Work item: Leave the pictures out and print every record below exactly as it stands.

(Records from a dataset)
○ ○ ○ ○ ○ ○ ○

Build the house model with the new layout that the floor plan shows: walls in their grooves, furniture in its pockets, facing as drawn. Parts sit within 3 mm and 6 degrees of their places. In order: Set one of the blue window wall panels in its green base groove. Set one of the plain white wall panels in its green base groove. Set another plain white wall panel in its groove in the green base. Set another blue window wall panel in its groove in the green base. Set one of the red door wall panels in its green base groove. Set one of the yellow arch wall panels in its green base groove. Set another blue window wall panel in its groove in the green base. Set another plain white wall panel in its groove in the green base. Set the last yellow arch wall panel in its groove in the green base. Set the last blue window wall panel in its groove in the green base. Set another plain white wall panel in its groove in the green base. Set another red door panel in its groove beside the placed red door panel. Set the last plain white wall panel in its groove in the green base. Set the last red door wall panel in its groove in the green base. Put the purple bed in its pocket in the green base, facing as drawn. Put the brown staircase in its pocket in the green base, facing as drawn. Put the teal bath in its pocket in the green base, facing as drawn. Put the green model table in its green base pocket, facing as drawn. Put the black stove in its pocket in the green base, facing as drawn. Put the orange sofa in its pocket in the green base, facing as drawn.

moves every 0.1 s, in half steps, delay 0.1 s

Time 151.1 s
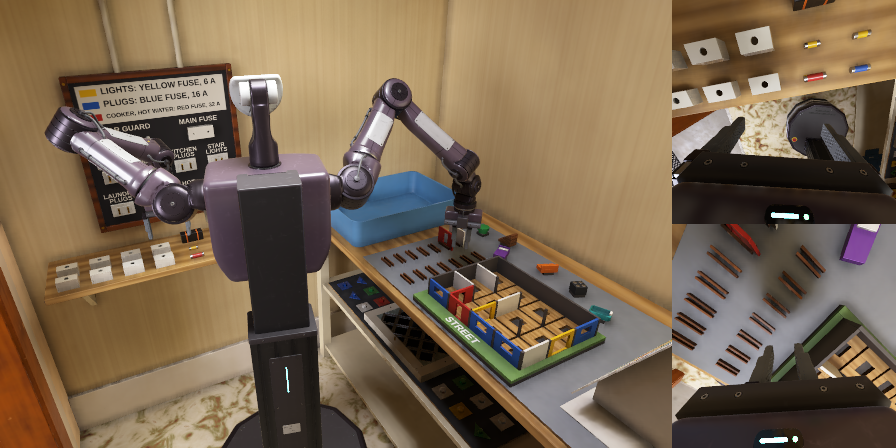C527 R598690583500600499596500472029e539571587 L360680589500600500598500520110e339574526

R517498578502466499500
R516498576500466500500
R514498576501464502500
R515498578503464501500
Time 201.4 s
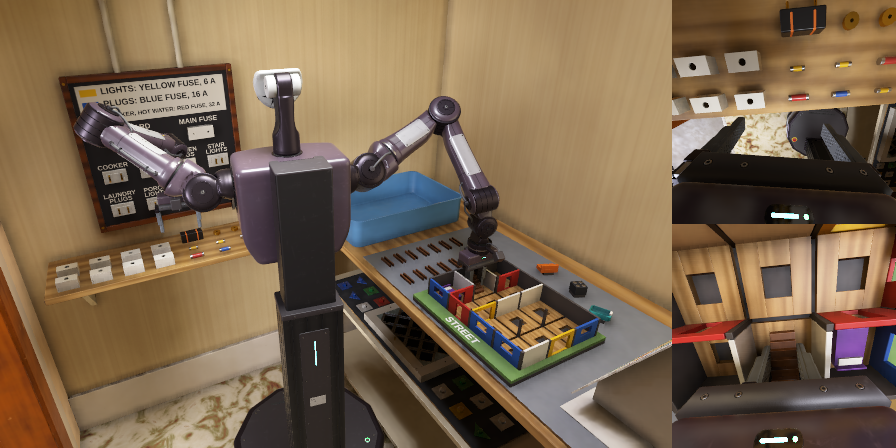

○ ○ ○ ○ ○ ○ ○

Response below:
Build the house model with the new layout that the floor plan shows: walls in their grooves, furniture in its pockets, facing as drawn. Parts sit within 3 mm and 6 degrees of their places. In order: Set one of the blue window wall panels in its green base groove. Set one of the plain white wall panels in its green base groove. Set another plain white wall panel in its groove in the green base. Set another blue window wall panel in its groove in the green base. Set one of the red door wall panels in its green base groove. Set one of the yellow arch wall panels in its green base groove. Set another blue window wall panel in its groove in the green base. Set another plain white wall panel in its groove in the green base. Set the last yellow arch wall panel in its groove in the green base. Set the last blue window wall panel in its groove in the green base. Set another plain white wall panel in its groove in the green base. Set another red door panel in its groove beside the placed red door panel. Set the last plain white wall panel in its groove in the green base. Set the last red door wall panel in its groove in the green base. Put the purple bed in its pocket in the green base, facing as drawn. Put the brown staircase in its pocket in the green base, facing as drawn. Put the teal bath in its pocket in the green base, facing as drawn. Put the green model table in its green base pocket, facing as drawn. Put the black stove in its pocket in the green base, facing as drawn. Put the orange sofa in its pocket in the green base, facing as drawn.

moves every 0.1 s, in half steps, delay 0.1 s

Time 151.1 s
C527 R598690583500600499596500472029e539571587 L360680589500600500598500520110e339574526

R517498578502466499500
R516498576500466500500
R514498576501464502500
R515498578503464501500
Time 201.4 s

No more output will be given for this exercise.